Channeling Anger The Right Way
Posted on November 15, 2007 By Joe Fier
From time to time, it is inevitable that someone, or something will strike a nerve and cause you to become very angry. These times are totally scary. During anger, some of the craziest people come out that we haven’t seen in ourselves. Although we try to avoid anger with our largest efforts, it is not always a completely bad thing. Many good relationships and new situations have become much stronger and closer from dealing with anger in the right manner.
I am not a person who easily gets worked up over situations or people that might happen to say hurtful things towards me. I do, however, know that when something has really hit me on the right nerve, my stomach starts to burn and turn. These are the times that I have learned, and continue to learn how to channel my anger out in a more constructive method. With this sudden burst of energy and muscle tensing, there has to be some good that can stem from anger. Since these are some results of anger, we cannot blame them for being either good or bad, they are what they are. We are the ones that choose to use these situations as constructive or destructive towards the relationships and happenings at hand. Here are a few points to keep in mind for the next time you feel your blood starting to move a little quicker:
- Be Honest. Release your feelings towards the person who has caused you any pain. This may be difficult, but respond openly and honestly with strong words so the other person knows how you’ve been hurt.

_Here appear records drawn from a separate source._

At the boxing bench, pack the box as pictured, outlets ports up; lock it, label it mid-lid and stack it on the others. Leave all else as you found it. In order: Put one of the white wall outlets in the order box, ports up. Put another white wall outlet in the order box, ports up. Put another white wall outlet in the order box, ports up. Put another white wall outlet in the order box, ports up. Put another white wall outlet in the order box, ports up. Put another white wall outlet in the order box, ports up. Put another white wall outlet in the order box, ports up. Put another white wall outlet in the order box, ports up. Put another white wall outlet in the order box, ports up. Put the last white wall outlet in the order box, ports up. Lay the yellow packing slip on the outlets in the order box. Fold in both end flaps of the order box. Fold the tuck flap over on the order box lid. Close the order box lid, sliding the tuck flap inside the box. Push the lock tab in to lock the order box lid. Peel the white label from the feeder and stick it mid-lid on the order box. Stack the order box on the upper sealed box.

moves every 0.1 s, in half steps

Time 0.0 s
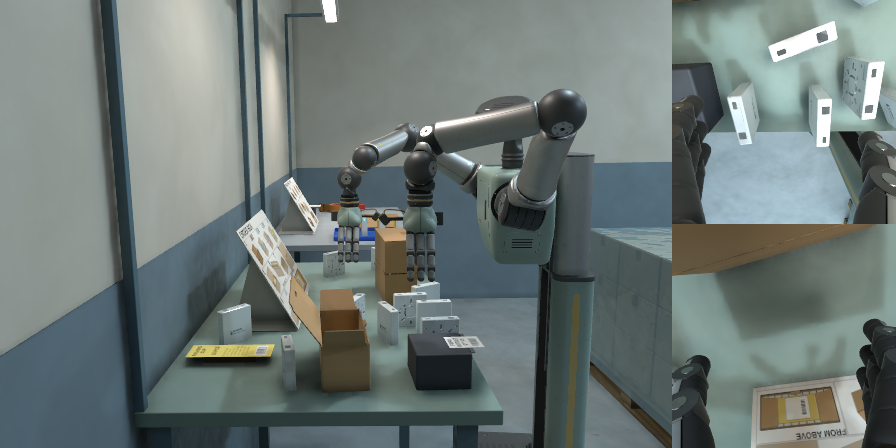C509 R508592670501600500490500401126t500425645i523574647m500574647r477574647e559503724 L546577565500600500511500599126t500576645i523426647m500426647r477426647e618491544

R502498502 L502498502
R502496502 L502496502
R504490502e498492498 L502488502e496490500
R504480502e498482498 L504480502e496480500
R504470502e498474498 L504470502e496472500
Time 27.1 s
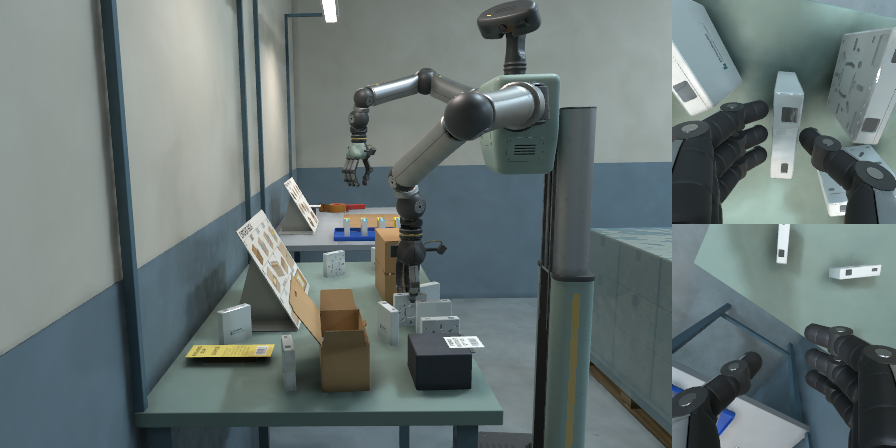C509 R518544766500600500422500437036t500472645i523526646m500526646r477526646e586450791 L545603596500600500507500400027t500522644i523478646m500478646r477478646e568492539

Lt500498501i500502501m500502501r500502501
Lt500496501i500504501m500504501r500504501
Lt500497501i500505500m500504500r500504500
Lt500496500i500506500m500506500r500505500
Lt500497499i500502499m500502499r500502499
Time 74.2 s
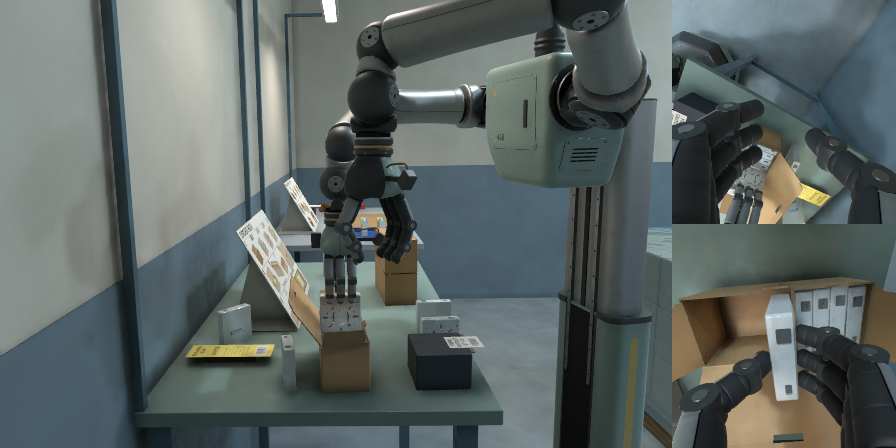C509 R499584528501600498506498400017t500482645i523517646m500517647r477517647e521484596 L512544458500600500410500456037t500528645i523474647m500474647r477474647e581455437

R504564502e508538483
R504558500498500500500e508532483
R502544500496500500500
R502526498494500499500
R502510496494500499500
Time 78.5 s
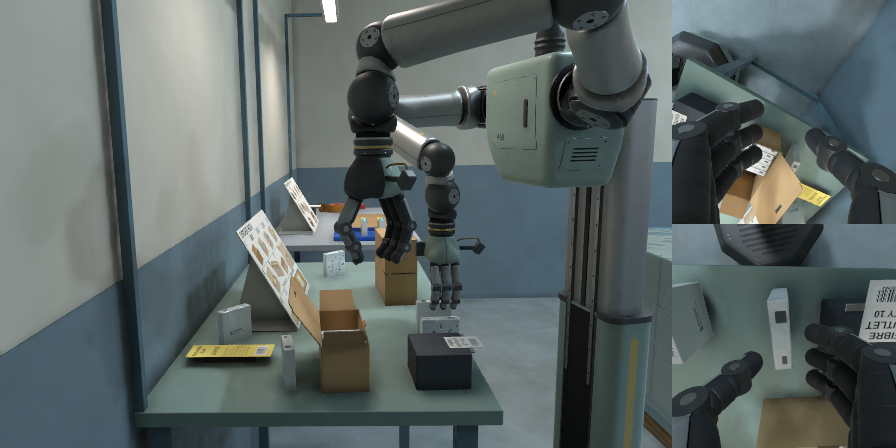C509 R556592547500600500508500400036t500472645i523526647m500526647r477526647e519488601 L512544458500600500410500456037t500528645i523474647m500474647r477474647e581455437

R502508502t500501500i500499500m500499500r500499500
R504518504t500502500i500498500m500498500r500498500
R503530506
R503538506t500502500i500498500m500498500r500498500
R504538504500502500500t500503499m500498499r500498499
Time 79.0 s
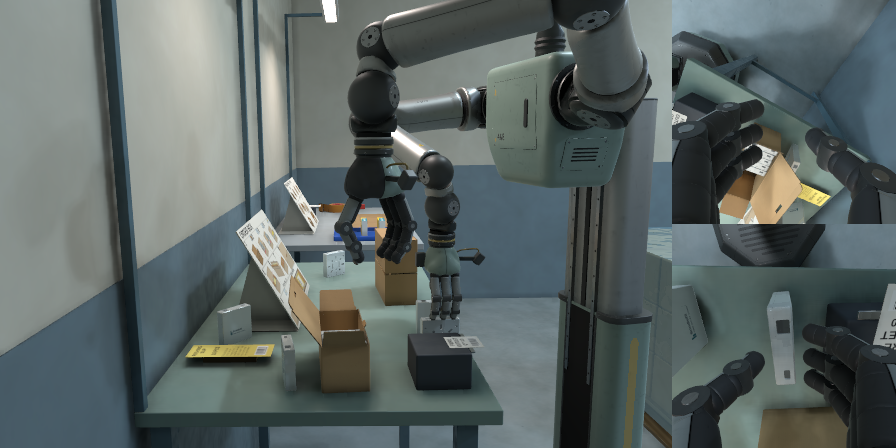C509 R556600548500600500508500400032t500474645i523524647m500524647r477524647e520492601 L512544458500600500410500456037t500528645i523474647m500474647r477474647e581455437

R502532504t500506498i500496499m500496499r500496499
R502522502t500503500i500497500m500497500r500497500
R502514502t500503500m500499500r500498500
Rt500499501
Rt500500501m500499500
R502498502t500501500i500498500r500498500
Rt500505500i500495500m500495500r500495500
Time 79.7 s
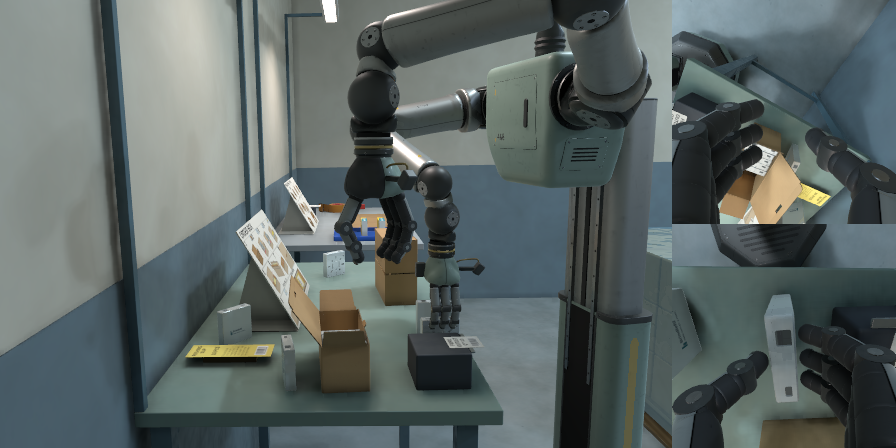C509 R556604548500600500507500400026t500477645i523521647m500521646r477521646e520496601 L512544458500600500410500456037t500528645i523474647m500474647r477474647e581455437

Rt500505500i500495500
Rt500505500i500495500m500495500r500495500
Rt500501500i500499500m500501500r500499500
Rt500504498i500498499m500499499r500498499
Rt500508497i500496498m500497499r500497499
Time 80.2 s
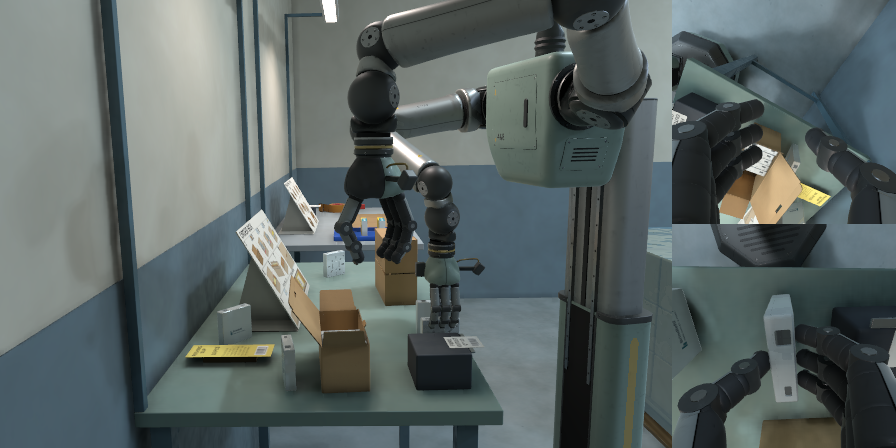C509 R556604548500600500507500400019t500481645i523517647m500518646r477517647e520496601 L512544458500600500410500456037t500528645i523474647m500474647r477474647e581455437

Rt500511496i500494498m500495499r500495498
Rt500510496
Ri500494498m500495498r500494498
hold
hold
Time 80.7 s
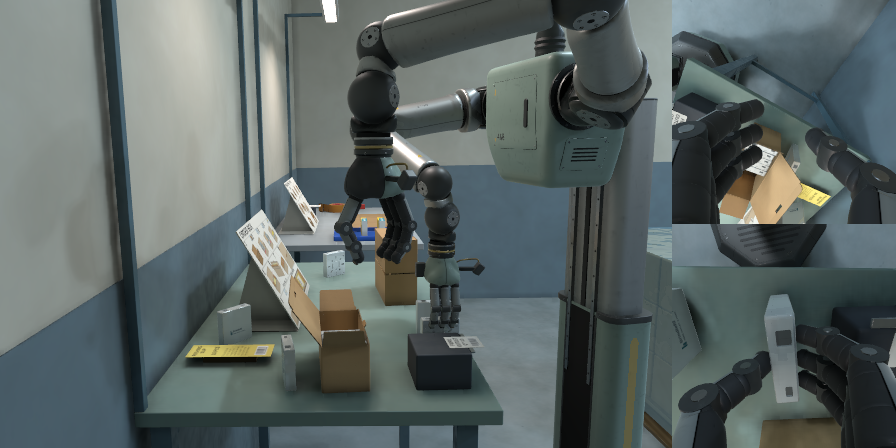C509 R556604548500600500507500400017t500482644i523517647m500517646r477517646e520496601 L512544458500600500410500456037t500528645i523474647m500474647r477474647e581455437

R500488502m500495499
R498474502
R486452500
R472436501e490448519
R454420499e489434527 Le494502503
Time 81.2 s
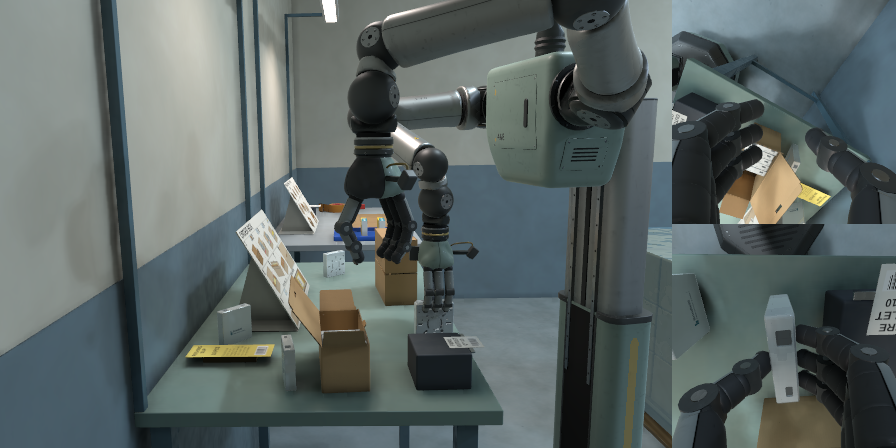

- Set a Goal. You want to have the person who hurt you acknowledge that you’re hurt and that it won’t happen again. Find an agreement between the two of you so you can avoid future misunderstandings.
- Release. Allow yourself to let go of any hard feelings. Begin to start feeling better while you forgive and forget. Being able to release these feelings will bring on a new light to a relationship or situation and free yourself to be more generous about forgiving.
- Concision. This is similar to the first suggestion, but not quite the same. Give yourself five to ten minutes to get your anger out by being as honest and direct as you can. As this may not solve the problem immediately, it will definitely open some doors that might need further examination. This will take more time, but by exploring everything on your mind, hostility will quickly lessen and further understanding will be plausible.
With these simple little tricks, hopefully it will allow us to take an uncomfortable situation and make it much more beneficial. The only secret is learning how to channel your anger in a way that will prove more constructive than destructive.